Groups using Super Bowl spotlight to push against Confederate statues
By Jeff Martin/Associated Press | 1/18/2019, 6:01 a.m.
ATLANTA
A coalition of civil rights groups in Atlanta is using this year’s Super Bowl to help kick off a renewed “war on the Confederacy,” in a fight to remove Confederate monuments around the nation.
Last week, the groups announced a planned Feb. 2 rally on the eve of the championship football game being hosted in the city.
The coalition intends to bring its message to fans who will pour into Atlanta for Super Bowl LIII on Feb. 3.
“There’s no better time to have this conversation — social justice conversation — than right before the largest event in the world, the Super Bowl,” said Gerald Griggs of the Georgia NAACP.
“We are calling for the removal of all monuments to the Confederacy and we are prepared to bring our message directly to the world as the world descends upon Atlanta, Ga., for the purpose of celebrating the Super Bowl,” Mr. Griggs added. “We cannot have a united country until we remove the symbols that divide this country.”
According to the Southern Poverty Law Center, there are 1,747 Confederate symbols and 722 monuments in the United States. Virginia, Texas and Georgia lead the nation in having the most Confederate symbols.
Those symbols and monuments do not depict a balanced view of history, said the Rev.
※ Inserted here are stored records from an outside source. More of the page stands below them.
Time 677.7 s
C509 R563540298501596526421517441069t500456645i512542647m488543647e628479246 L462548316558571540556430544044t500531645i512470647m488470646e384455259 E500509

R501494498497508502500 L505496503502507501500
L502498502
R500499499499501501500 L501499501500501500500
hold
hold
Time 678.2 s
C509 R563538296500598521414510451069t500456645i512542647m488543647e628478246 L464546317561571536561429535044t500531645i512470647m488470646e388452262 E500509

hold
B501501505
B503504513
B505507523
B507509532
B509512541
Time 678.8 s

Tim McDonald, pastor of Atlanta’s First Iconium Baptist Church.
“History is always determined by who writes it — the one who won or the one who lost,” Rev. McDonald said at Jan. 10 news conference. “When it comes to these symbols, we’ve allowed the ones who lost the war to write the narrative. And they’ve written a narrative of hate, of divisiveness.”
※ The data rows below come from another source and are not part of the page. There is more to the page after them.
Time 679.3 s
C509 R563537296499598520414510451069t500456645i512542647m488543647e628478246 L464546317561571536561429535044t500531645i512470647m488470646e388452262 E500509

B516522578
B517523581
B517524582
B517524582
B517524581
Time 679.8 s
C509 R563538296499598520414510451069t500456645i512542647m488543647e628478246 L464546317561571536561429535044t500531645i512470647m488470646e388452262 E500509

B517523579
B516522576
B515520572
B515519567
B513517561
The group also is pushing for legislation in Georgia that would allow local communities to determine the fate of their Confederate monuments, and not the state.
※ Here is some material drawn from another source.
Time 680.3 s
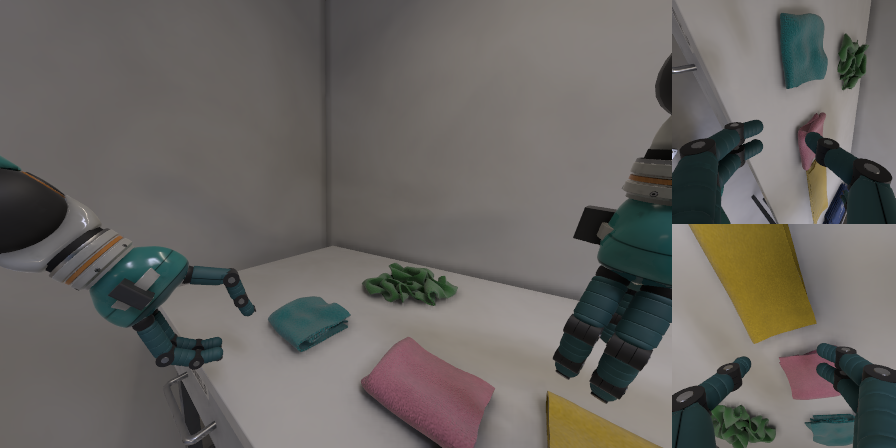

(A similar bill is before the Virginia General Assembly. It is sponsored by Delegate David Toscano, a Democrat who represents Albemarle County and Charlottesville, where a rally in August 2017 by neo-Nazis and white nationalists to protect that city’s Confederate statues from removal turned violent and deadly when a neo-Confederate sympathizer drove his car into a crowd of counterprotesters, killing 32-year-old paralegal Heather Heyer.)
In the Atlanta suburb of Decatur, city leaders in 2017 voted to move a 30-foot-tall monument to the Confederacy from the town square to another site. The monument describes Confederate soldiers as “a covenant keeping race.” But a Georgia law prohibits such statues from being relocated, removed or altered in any way.
Civil rights leaders at the news conference also took aim at Stone Mountain, which features a giant carving of three Confederate leaders on horseback: Jefferson Davis, Robert E. Lee and Stonewall Jackson. The speakers did not suggest specifically what might be done about the mammoth symbol of the Old South.
As part of the initiative, advertising agency 22squared has created an app that’s scheduled to launch next month. When people aim their cellphone cameras at a Confederate statue, the app provides quotes and history about the monument and allows them to share those descriptions on social media.
“It is time to stop honoring the leaders of the failed insurrection against America, the leaders of the failed insurrection to maintain slavery,” said Richard Rose, president of the Atlanta NAACP.